Les distributeurs, eux, ne sélectionnent que les références qu’ils souhaitent, et peuvent très vite sortir de leurs rayons un produit qui ne s’avère pas assez performant. Leurs besoins d’investissements sont donc beaucoup moins lourds.

Enfin, les produits qu’ils achètent sont bien souvent revendus au consommateur final avant même d’avoir été effectivement payés aux industriels. Leur besoin en trésorerie est donc nul, et leur trésorerie même excédentaire.

Non, l’hyperinflation 2022-2023 n’est pas uniquement due à l’industrie

D’une part, chaque enseigne est maître de sa politique de prix : dans le paysage la grande distribution l’écart entre l’enseigne la moins chère (Leclerc) et la plus chère (Auchan SM) est actuellement de 14,5 points [12]. Et sous une même enseigne, il existe des écarts de prix parfois substantiels entre magasins pour les mêmes produits [13].

D’autre part, l’analyse longitudinale (sur trois ans) de l’évolution des prix de cession de l’industrie (3 nets) et des prix à la consommation (PVC), pour un panier de 55 produits de marques du quotidien montre que non seulement la distribution a répercuté plus qu’intégralement dans ses PVC la hausse des prix des industriels mais qu’elle a également accru son niveau de marge brute en valeur absolue [14].

Non, l’hyperinflation 2022-2023 n’a pas affecté la capacité d’investissement de la distribution

L’évolution des dépenses publicitaires [15] de l’industrie des PGC et de celles de la grande distribution est révélatrice de l’état de santé économique de ces deux types d’acteurs : la capacité d’investissement médias a largement basculé du côté des enseignes.

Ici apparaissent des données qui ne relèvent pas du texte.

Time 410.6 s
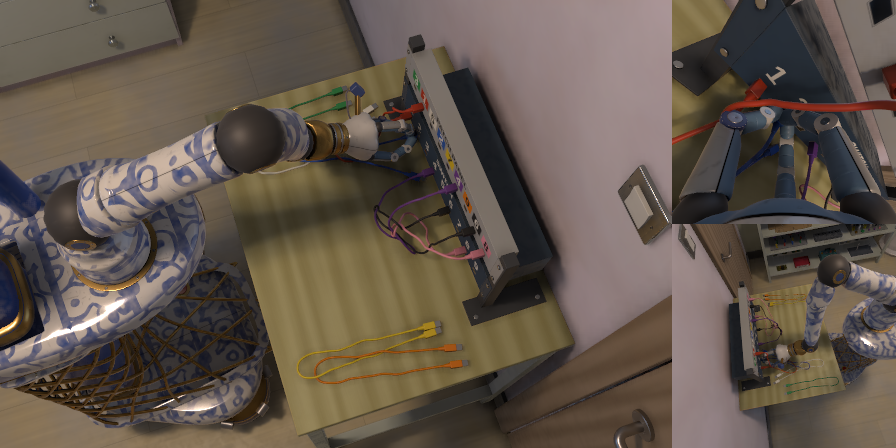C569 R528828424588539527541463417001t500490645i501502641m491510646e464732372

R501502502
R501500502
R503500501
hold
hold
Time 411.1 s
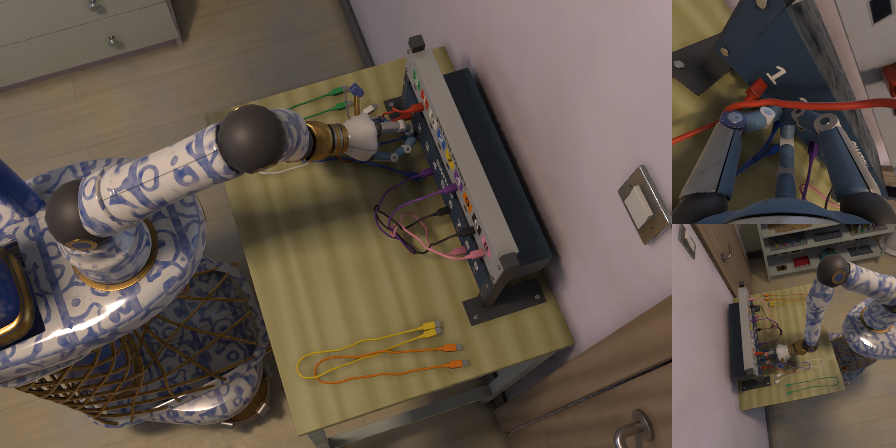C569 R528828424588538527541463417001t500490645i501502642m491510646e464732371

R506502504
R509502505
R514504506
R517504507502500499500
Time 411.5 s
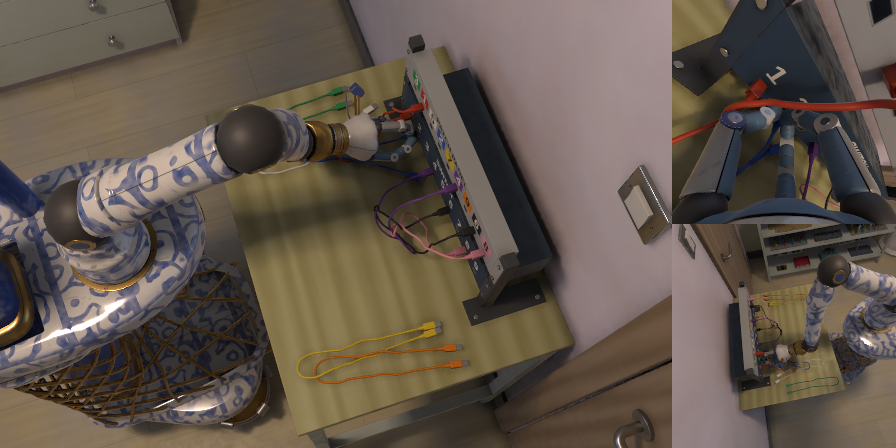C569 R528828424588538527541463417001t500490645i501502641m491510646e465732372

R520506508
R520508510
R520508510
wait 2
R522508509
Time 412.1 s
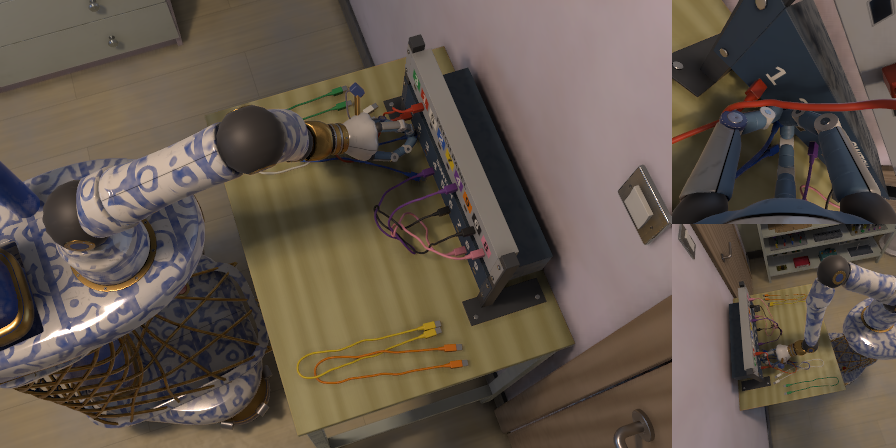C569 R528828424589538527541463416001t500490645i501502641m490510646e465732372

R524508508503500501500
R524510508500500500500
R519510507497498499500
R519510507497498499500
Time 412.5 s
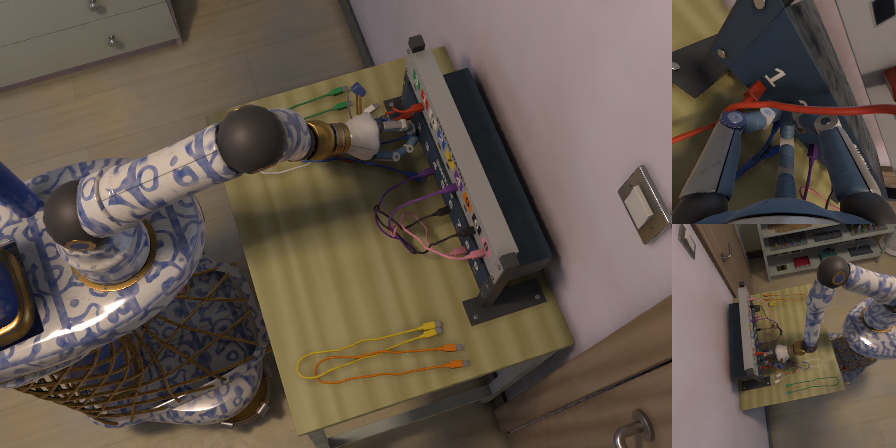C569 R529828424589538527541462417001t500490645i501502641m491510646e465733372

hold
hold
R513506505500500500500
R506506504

Investissements média en 2023 :

  • Top 100 fabricants : 4 601 M€, soit 46 M€ par fabricant en moyenne (4 791 M€ en 2019)
  • Top 8 distributeurs : 2 985 M€, soit 376 M€ par distributeur en moyenne (1 902 M€ en 2019)

Conclusion

Le pic d’inflation 2022-2023 a fragilisé les fabricants de PGC, qui ont amorti une bonne partie de ses conséquences en prenant sur leurs prix et leurs marges. Ce choc est advenu après une longue séquence de neuf ans de déflation des prix de cession des marques de PGC [16].

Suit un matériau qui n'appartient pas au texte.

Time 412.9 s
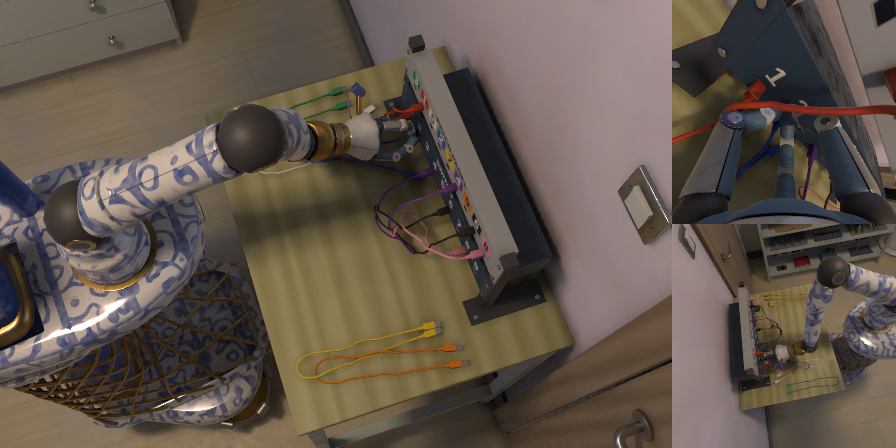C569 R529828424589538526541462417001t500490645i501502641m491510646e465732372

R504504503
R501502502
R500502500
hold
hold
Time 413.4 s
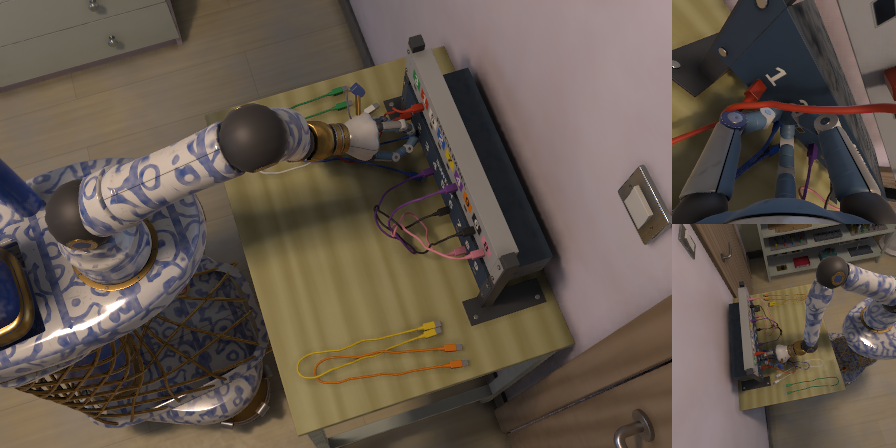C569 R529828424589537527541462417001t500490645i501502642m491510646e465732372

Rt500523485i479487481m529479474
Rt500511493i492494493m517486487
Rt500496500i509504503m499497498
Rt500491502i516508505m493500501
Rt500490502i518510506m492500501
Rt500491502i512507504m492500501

Effectivement, les prix de cession des PGC ont décroché de l’évolution générale de l’économie (PIB), même en période d’inflation .

À l’heure où la souveraineté industrielle de la France est un enjeu majeur et où des fermetures de plusieurs sites ont eu lieu ou ont été annoncées, il faut sortir de la rumeur qui prétend que l’industrie des PGC a profité de la crise et se porte très confortablement ; elle ne vise qu’à légitimer les demandes, par la distribution, d’une déflation décorrélée de la réalité économique, et à masquer le transfert de marge continu de l’industrie vers la distribution sous couvert de défense du pouvoir d’achat.

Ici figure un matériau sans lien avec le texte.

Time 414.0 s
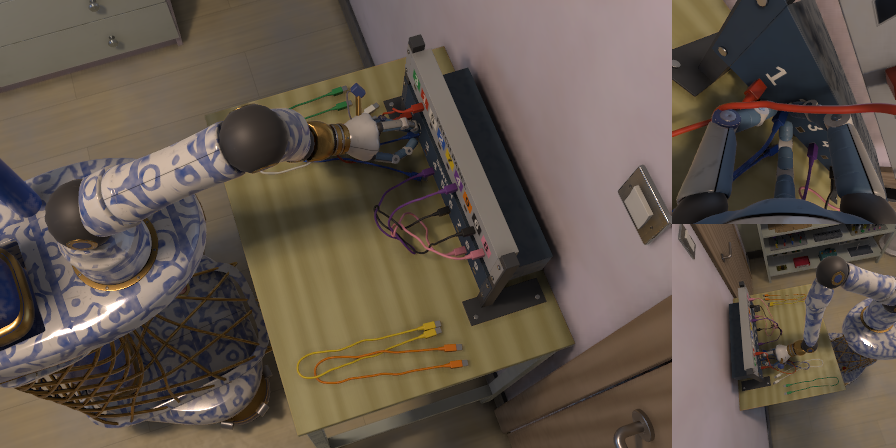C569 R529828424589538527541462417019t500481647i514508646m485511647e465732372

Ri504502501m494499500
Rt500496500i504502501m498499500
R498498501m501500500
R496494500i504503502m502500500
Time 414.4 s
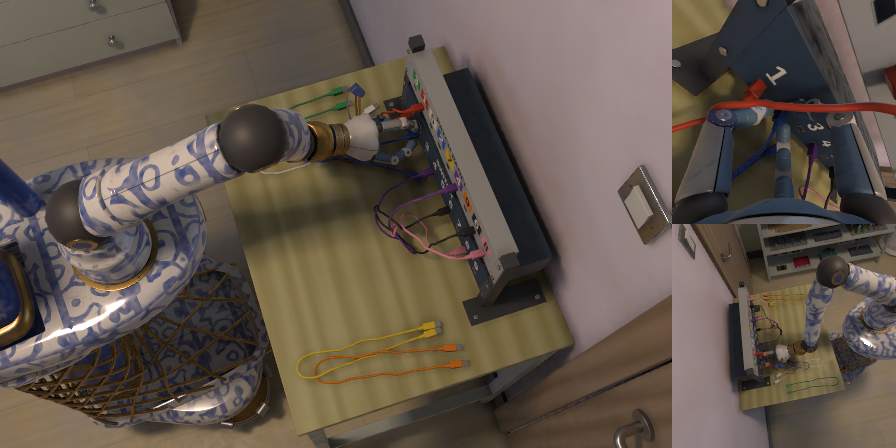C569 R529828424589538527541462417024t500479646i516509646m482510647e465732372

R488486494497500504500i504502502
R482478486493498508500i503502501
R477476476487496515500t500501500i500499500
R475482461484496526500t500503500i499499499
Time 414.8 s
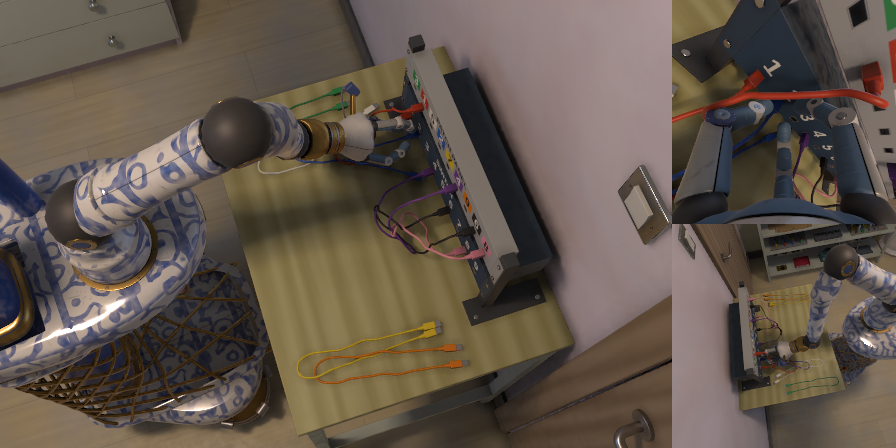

Avec une croissance atone et une consommation des ménages en recul, le risque est d’entraîner toute l’économie française dans un cycle de stagflation mortifère.

Le secteur de l’industrie des PGC représente 25 000 entreprises et 1,8 million d’emplois (directs, indirects et induits). Il est le premier poste excédentaire de la balance commerciale, devant la chimie et l’aéronautique : au prétexte du pouvoir d’achat, il ne faudrait pas sacrifier plus encore ce pan stratégique de l’économie française [18].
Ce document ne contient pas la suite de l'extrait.